Re: [Gimp-developer] GIMP and multiple processors

Jay Cox <jaycox@xxxxxxxx> · Sun, 27 Feb 2005 14:28:47 -0800

On Sun, 2005-02-27 at 01:04 +0100, Sven Neumann wrote:
> Hi again,
> 
> Jay Cox <jaycox@xxxxxxxx> writes:
> 
> > Clearly the gradient code could use some tuning.  A linear blend
> > shouldn't take much more than 1/2 a second even with dithering.
> 
> Could we improve this by preparing a reasonably fine array
> of samples and picking from these samples instead of calling
> gimp_gradient_get_color_at() over and over again?

That is one obvious optomization.

Other obvious optomizations:

  The dither code is way too complex.  It looks like it should boil down
to: color.{r,g,b,a} += g_rand_int()/RAND_MAX.

  We shouldn't need 32 bits of random data per component.  8 bits should
do, so we only need one call to g_rand_int per pixel.

  For linear blends we should calculate delta values for the factor
variable.  This will allow us to calculate the factor for each pixel
with only one add (plus edge condition checks).

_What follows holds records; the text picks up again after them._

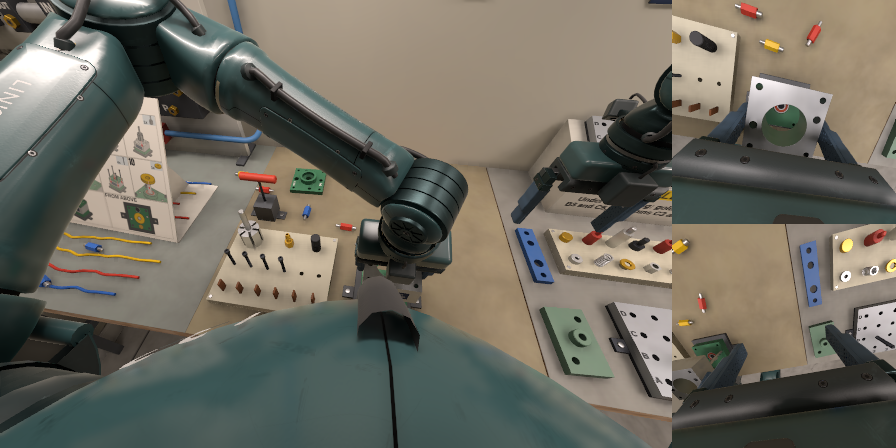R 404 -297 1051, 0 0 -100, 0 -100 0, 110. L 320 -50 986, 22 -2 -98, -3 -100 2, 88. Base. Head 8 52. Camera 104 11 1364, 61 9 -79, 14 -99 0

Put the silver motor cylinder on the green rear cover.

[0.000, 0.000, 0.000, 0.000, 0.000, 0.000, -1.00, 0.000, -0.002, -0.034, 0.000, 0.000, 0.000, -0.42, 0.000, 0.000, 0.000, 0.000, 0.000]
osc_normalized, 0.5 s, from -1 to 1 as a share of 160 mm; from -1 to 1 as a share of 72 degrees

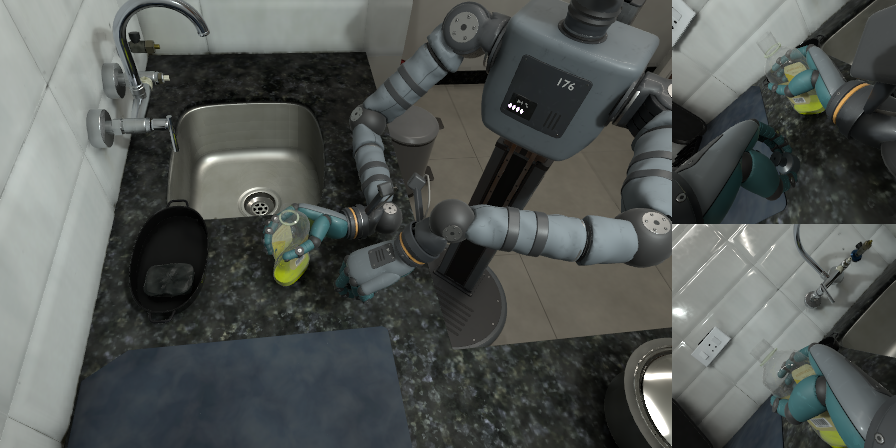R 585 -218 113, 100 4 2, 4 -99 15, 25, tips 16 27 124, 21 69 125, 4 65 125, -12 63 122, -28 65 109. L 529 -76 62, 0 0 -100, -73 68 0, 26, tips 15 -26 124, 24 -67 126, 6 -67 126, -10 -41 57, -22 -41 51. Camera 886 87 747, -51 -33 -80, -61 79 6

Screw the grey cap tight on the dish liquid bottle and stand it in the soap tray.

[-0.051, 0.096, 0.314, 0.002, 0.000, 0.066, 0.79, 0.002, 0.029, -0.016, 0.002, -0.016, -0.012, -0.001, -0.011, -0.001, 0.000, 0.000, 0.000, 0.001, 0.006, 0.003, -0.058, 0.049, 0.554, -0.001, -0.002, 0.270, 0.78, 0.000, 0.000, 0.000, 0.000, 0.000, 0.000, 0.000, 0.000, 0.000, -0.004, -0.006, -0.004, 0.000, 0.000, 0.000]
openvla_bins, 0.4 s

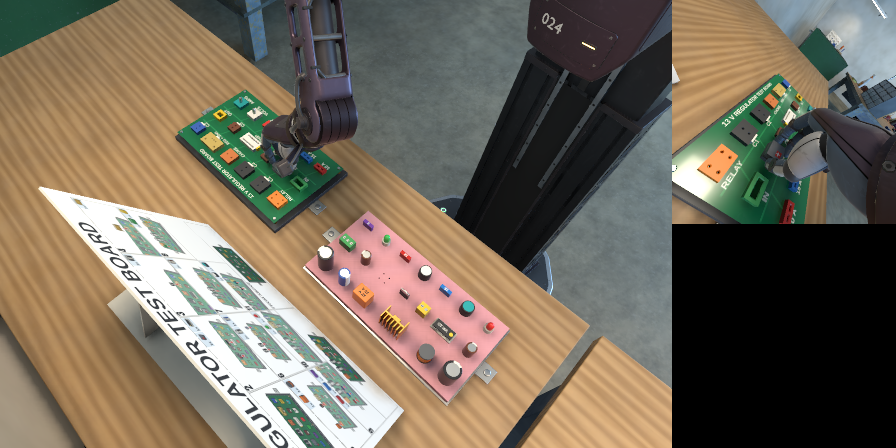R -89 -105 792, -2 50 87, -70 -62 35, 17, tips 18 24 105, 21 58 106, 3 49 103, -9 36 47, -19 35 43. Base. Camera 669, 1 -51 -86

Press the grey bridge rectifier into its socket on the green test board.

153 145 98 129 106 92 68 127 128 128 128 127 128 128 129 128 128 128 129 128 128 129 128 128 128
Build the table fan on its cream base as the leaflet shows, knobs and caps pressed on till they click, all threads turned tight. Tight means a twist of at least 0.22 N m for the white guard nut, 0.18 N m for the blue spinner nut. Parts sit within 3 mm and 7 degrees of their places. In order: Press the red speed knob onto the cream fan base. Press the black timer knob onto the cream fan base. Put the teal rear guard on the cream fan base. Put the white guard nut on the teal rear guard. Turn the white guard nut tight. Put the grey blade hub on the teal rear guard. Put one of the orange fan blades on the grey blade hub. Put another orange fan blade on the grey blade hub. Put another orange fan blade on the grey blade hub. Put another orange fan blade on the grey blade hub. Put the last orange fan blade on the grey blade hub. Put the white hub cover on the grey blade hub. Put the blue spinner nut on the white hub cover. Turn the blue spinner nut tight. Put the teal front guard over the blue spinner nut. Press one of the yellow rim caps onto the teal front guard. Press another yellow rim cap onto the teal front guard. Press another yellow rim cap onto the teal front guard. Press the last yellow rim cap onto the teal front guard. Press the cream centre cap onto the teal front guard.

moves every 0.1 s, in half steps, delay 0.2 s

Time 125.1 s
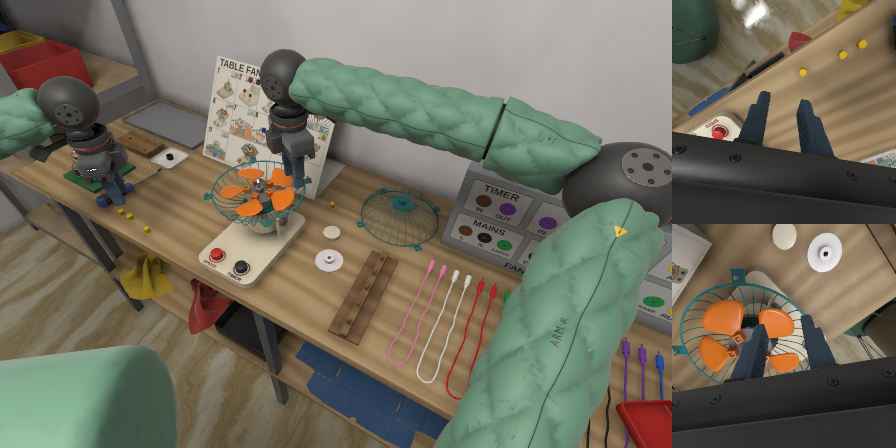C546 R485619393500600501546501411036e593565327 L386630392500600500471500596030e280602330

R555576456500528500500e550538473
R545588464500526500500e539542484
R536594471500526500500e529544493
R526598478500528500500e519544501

> > The reason why the dithering case gets less of a speedup is because
> > the threads are fighting over the GRand state.  Each thread needs to
> > have it's own GRand state.
> >
> > It looks like the threads are also fighting over
> > gradient->last_visited.  My guess is that fixing this will get us
> > much closer to the ideal 2x speed up.
> 
> I have eliminated last_visited from the gradient struct. Instead the
> caller of gimp_gradient_get_color_at() may now do the same
> optimization without any caching in the gradient itself. I very much
> doubt that this makes any difference though. Perhaps if you would
> benchmark a gradient blend with a lot of segments. But in the general
> case it's just a few of them, very often even only a single one.
> 
> Now that this race condition is eliminated I might look into adding
> hooks to the pixel-processor to allow initialisation of per-thread
> data, like for example a GRand.

I think that is the correct way to do it.  It should be done generaly
enough so that the histogram code can be moved over to use the
pixel_region_process_parallel functions.

Jay Cox
jaycox@xxxxxxxx